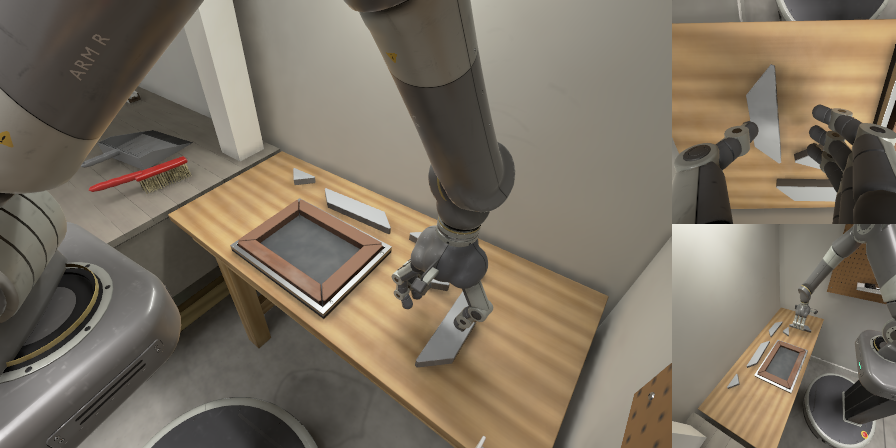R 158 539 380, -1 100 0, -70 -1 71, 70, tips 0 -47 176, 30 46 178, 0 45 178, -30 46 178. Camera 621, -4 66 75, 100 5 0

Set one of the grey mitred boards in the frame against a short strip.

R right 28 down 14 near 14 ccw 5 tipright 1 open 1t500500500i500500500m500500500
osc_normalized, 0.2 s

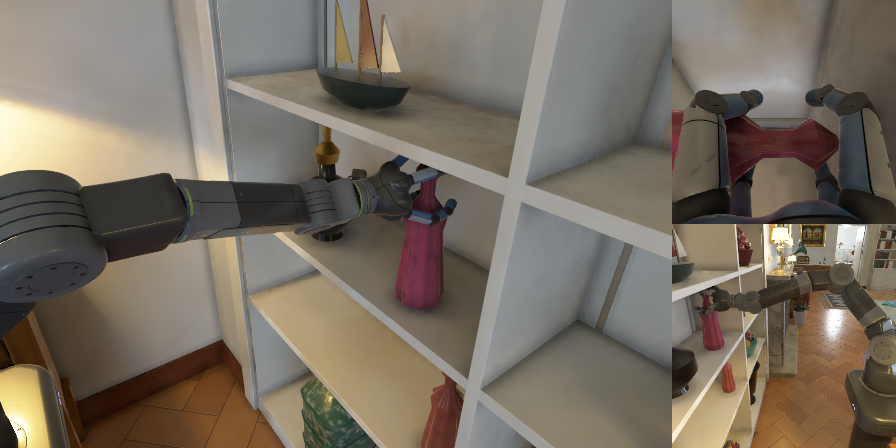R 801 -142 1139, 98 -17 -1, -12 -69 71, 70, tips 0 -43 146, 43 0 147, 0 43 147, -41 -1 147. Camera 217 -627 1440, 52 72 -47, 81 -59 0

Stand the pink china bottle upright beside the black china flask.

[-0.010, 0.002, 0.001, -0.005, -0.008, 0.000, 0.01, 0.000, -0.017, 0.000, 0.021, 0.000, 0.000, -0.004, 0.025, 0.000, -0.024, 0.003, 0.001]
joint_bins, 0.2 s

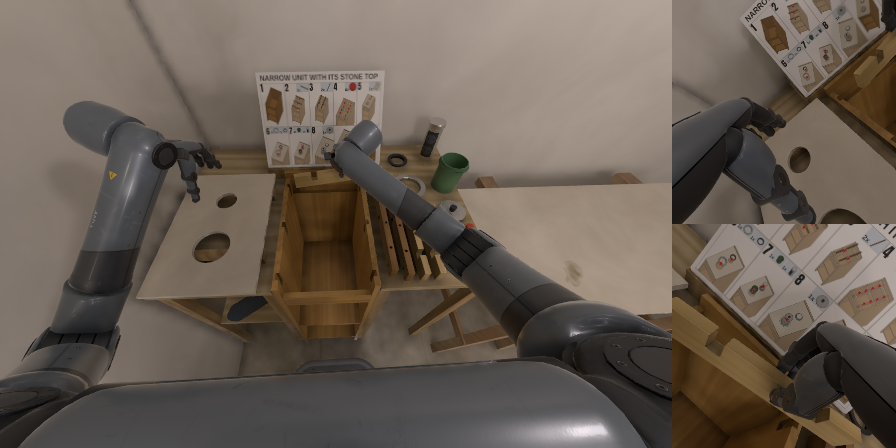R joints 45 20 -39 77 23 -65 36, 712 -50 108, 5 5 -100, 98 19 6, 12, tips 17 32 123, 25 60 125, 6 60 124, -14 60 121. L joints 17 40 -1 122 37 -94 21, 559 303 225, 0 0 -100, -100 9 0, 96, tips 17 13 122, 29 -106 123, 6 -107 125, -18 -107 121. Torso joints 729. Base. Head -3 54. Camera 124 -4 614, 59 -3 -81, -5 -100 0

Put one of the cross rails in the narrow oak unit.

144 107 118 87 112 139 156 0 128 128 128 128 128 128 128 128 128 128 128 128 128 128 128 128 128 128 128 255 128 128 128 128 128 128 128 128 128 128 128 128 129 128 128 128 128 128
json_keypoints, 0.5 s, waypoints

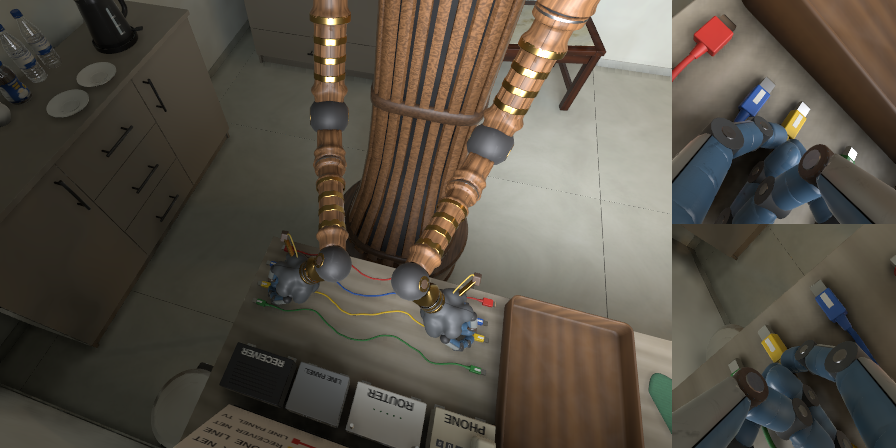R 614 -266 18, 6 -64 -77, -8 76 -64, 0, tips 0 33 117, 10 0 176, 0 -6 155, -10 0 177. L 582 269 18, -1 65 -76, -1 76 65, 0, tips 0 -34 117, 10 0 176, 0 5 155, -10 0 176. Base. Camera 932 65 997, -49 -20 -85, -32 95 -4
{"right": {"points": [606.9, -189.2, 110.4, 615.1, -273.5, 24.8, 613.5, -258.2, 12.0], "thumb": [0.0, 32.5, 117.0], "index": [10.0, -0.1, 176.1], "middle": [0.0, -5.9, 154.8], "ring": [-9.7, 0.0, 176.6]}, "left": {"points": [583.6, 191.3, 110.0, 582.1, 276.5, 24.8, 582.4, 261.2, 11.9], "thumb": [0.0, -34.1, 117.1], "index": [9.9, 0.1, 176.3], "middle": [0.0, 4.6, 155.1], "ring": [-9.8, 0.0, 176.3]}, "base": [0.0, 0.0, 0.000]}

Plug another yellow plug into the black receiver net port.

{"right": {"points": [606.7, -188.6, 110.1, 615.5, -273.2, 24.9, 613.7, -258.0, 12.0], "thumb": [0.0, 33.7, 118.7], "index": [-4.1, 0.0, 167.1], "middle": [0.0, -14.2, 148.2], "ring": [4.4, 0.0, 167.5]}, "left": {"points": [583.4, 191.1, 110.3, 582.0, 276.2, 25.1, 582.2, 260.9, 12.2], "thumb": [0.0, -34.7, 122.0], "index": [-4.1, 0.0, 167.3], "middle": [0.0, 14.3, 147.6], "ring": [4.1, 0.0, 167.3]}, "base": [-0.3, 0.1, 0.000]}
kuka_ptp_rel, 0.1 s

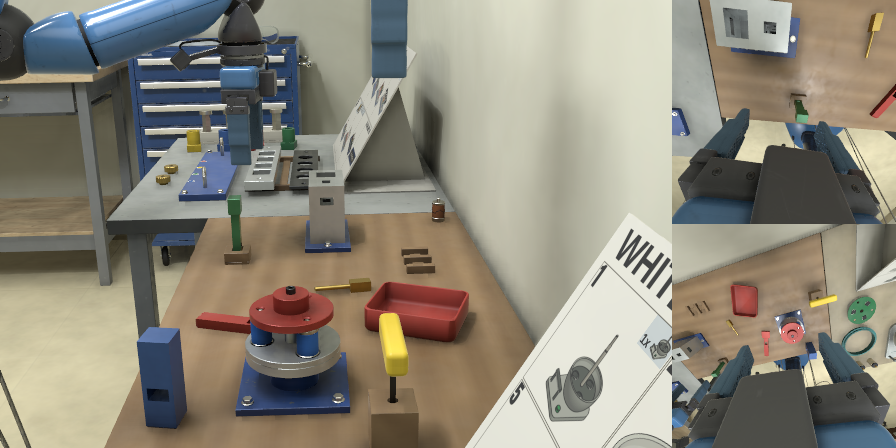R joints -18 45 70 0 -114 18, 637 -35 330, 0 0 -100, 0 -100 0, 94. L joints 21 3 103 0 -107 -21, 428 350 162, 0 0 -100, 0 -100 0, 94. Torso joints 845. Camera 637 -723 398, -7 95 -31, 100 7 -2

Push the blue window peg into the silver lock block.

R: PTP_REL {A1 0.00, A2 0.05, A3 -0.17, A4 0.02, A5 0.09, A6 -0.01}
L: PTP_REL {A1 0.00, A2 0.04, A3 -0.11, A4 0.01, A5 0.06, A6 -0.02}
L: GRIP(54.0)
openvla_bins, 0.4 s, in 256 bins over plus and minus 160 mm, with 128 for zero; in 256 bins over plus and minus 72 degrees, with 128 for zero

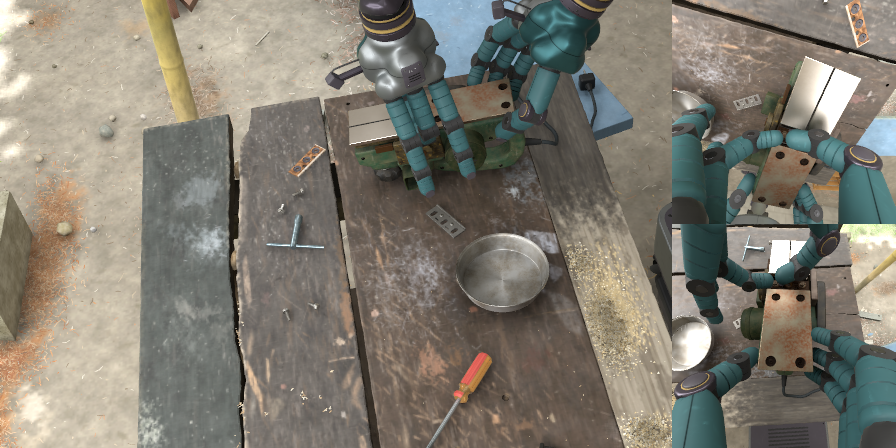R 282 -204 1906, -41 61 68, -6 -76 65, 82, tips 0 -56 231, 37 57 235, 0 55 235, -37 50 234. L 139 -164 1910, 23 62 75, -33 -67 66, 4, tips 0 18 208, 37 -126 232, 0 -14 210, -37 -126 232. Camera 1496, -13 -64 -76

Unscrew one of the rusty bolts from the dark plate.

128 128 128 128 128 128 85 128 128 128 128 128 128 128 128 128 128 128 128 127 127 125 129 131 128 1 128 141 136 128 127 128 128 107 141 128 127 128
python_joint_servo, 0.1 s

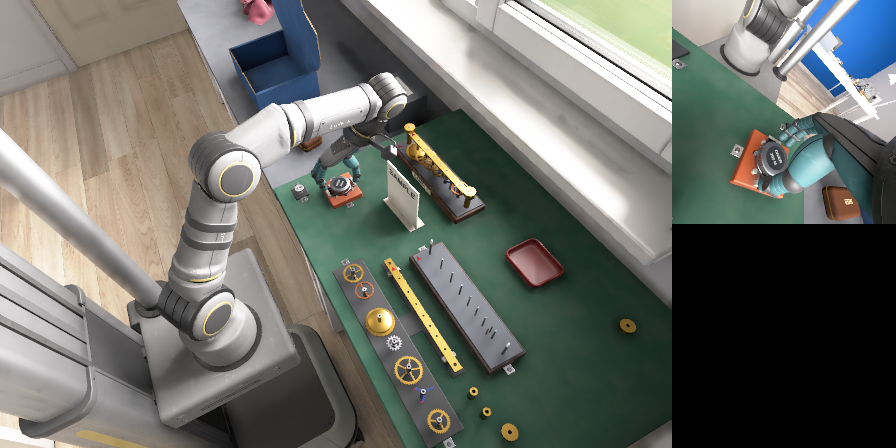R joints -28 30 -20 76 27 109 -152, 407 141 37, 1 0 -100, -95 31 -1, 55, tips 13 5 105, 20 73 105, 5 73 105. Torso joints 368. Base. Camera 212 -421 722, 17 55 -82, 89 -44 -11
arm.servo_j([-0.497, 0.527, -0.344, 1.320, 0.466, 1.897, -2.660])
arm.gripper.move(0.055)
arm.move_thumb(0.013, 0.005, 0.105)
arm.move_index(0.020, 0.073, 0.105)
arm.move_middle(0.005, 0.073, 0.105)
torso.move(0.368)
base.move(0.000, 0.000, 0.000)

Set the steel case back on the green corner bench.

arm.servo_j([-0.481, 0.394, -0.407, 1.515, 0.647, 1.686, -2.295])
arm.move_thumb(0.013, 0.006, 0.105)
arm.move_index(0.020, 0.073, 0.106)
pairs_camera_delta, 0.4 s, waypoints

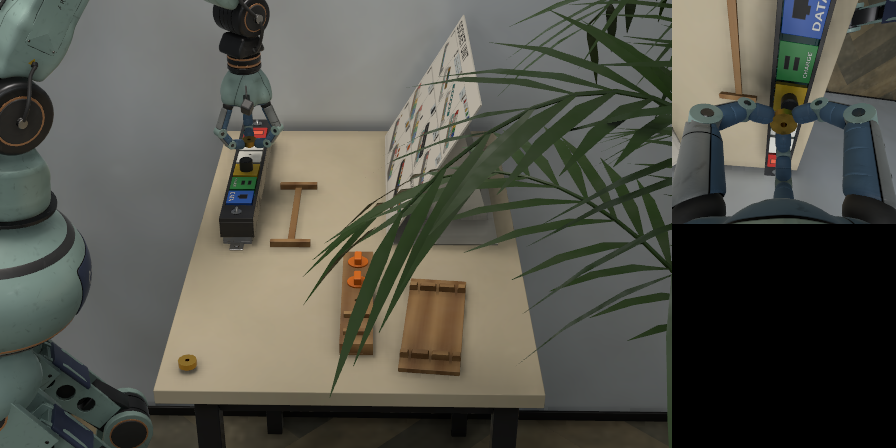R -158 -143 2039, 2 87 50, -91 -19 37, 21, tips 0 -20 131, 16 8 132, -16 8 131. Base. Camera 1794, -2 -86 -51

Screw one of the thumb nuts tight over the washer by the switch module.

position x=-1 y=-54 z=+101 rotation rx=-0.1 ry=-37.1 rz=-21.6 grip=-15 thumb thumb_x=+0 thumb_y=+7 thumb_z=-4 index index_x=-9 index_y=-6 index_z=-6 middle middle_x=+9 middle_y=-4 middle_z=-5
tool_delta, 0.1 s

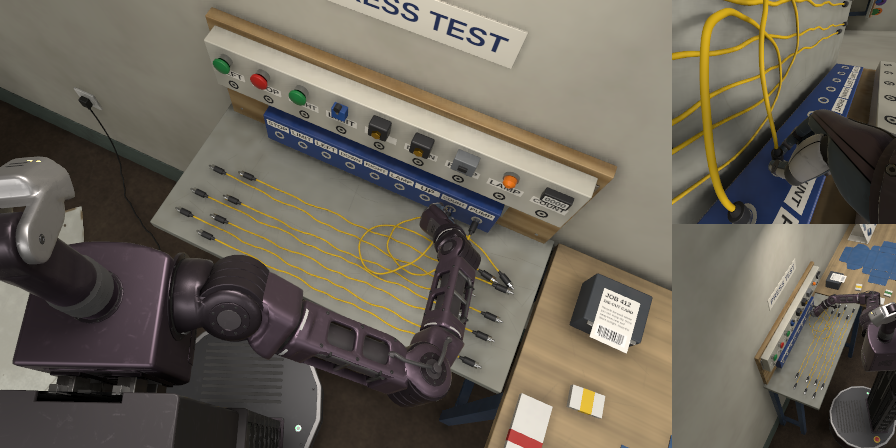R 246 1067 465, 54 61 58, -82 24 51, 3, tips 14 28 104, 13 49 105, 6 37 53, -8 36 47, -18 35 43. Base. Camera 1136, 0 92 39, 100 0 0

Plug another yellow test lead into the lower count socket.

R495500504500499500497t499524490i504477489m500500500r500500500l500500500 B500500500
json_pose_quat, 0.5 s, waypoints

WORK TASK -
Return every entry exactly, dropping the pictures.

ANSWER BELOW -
R 158 539 380, -1 100 0, -70 -1 71, 70, tips 0 -47 176, 30 46 178, 0 45 178, -30 46 178. Camera 621, -4 66 75, 100 5 0

Set one of the grey mitred boards in the frame against a short strip.

R right 28 down 14 near 14 ccw 5 tipright 1 open 1t500500500i500500500m500500500
osc_normalized, 0.2 s

R 801 -142 1139, 98 -17 -1, -12 -69 71, 70, tips 0 -43 146, 43 0 147, 0 43 147, -41 -1 147. Camera 217 -627 1440, 52 72 -47, 81 -59 0

Stand the pink china bottle upright beside the black china flask.

[-0.010, 0.002, 0.001, -0.005, -0.008, 0.000, 0.01, 0.000, -0.017, 0.000, 0.021, 0.000, 0.000, -0.004, 0.025, 0.000, -0.024, 0.003, 0.001]
joint_bins, 0.2 s

R joints 45 20 -39 77 23 -65 36, 712 -50 108, 5 5 -100, 98 19 6, 12, tips 17 32 123, 25 60 125, 6 60 124, -14 60 121. L joints 17 40 -1 122 37 -94 21, 559 303 225, 0 0 -100, -100 9 0, 96, tips 17 13 122, 29 -106 123, 6 -107 125, -18 -107 121. Torso joints 729. Base. Head -3 54. Camera 124 -4 614, 59 -3 -81, -5 -100 0

Put one of the cross rails in the narrow oak unit.

144 107 118 87 112 139 156 0 128 128 128 128 128 128 128 128 128 128 128 128 128 128 128 128 128 128 128 255 128 128 128 128 128 128 128 128 128 128 128 128 129 128 128 128 128 128
json_keypoints, 0.5 s, waypoints

R 614 -266 18, 6 -64 -77, -8 76 -64, 0, tips 0 33 117, 10 0 176, 0 -6 155, -10 0 177. L 582 269 18, -1 65 -76, -1 76 65, 0, tips 0 -34 117, 10 0 176, 0 5 155, -10 0 176. Base. Camera 932 65 997, -49 -20 -85, -32 95 -4
{"right": {"points": [606.9, -189.2, 110.4, 615.1, -273.5, 24.8, 613.5, -258.2, 12.0], "thumb": [0.0, 32.5, 117.0], "index": [10.0, -0.1, 176.1], "middle": [0.0, -5.9, 154.8], "ring": [-9.7, 0.0, 176.6]}, "left": {"points": [583.6, 191.3, 110.0, 582.1, 276.5, 24.8, 582.4, 261.2, 11.9], "thumb": [0.0, -34.1, 117.1], "index": [9.9, 0.1, 176.3], "middle": [0.0, 4.6, 155.1], "ring": [-9.8, 0.0, 176.3]}, "base": [0.0, 0.0, 0.000]}

Plug another yellow plug into the black receiver net port.

{"right": {"points": [606.7, -188.6, 110.1, 615.5, -273.2, 24.9, 613.7, -258.0, 12.0], "thumb": [0.0, 33.7, 118.7], "index": [-4.1, 0.0, 167.1], "middle": [0.0, -14.2, 148.2], "ring": [4.4, 0.0, 167.5]}, "left": {"points": [583.4, 191.1, 110.3, 582.0, 276.2, 25.1, 582.2, 260.9, 12.2], "thumb": [0.0, -34.7, 122.0], "index": [-4.1, 0.0, 167.3], "middle": [0.0, 14.3, 147.6], "ring": [4.1, 0.0, 167.3]}, "base": [-0.3, 0.1, 0.000]}
kuka_ptp_rel, 0.1 s

R joints -18 45 70 0 -114 18, 637 -35 330, 0 0 -100, 0 -100 0, 94. L joints 21 3 103 0 -107 -21, 428 350 162, 0 0 -100, 0 -100 0, 94. Torso joints 845. Camera 637 -723 398, -7 95 -31, 100 7 -2

Push the blue window peg into the silver lock block.

R: PTP_REL {A1 0.00, A2 0.05, A3 -0.17, A4 0.02, A5 0.09, A6 -0.01}
L: PTP_REL {A1 0.00, A2 0.04, A3 -0.11, A4 0.01, A5 0.06, A6 -0.02}
L: GRIP(54.0)
openvla_bins, 0.4 s, in 256 bins over plus and minus 160 mm, with 128 for zero; in 256 bins over plus and minus 72 degrees, with 128 for zero

R 282 -204 1906, -41 61 68, -6 -76 65, 82, tips 0 -56 231, 37 57 235, 0 55 235, -37 50 234. L 139 -164 1910, 23 62 75, -33 -67 66, 4, tips 0 18 208, 37 -126 232, 0 -14 210, -37 -126 232. Camera 1496, -13 -64 -76

Unscrew one of the rusty bolts from the dark plate.

128 128 128 128 128 128 85 128 128 128 128 128 128 128 128 128 128 128 128 127 127 125 129 131 128 1 128 141 136 128 127 128 128 107 141 128 127 128
python_joint_servo, 0.1 s

R joints -28 30 -20 76 27 109 -152, 407 141 37, 1 0 -100, -95 31 -1, 55, tips 13 5 105, 20 73 105, 5 73 105. Torso joints 368. Base. Camera 212 -421 722, 17 55 -82, 89 -44 -11
arm.servo_j([-0.497, 0.527, -0.344, 1.320, 0.466, 1.897, -2.660])
arm.gripper.move(0.055)
arm.move_thumb(0.013, 0.005, 0.105)
arm.move_index(0.020, 0.073, 0.105)
arm.move_middle(0.005, 0.073, 0.105)
torso.move(0.368)
base.move(0.000, 0.000, 0.000)

Set the steel case back on the green corner bench.

arm.servo_j([-0.481, 0.394, -0.407, 1.515, 0.647, 1.686, -2.295])
arm.move_thumb(0.013, 0.006, 0.105)
arm.move_index(0.020, 0.073, 0.106)
pairs_camera_delta, 0.4 s, waypoints

R -158 -143 2039, 2 87 50, -91 -19 37, 21, tips 0 -20 131, 16 8 132, -16 8 131. Base. Camera 1794, -2 -86 -51

Screw one of the thumb nuts tight over the washer by the switch module.

position x=-1 y=-54 z=+101 rotation rx=-0.1 ry=-37.1 rz=-21.6 grip=-15 thumb thumb_x=+0 thumb_y=+7 thumb_z=-4 index index_x=-9 index_y=-6 index_z=-6 middle middle_x=+9 middle_y=-4 middle_z=-5
tool_delta, 0.1 s

R 246 1067 465, 54 61 58, -82 24 51, 3, tips 14 28 104, 13 49 105, 6 37 53, -8 36 47, -18 35 43. Base. Camera 1136, 0 92 39, 100 0 0

Plug another yellow test lead into the lower count socket.

R495500504500499500497t499524490i504477489m500500500r500500500l500500500 B500500500
json_pose_quat, 0.5 s, waypoints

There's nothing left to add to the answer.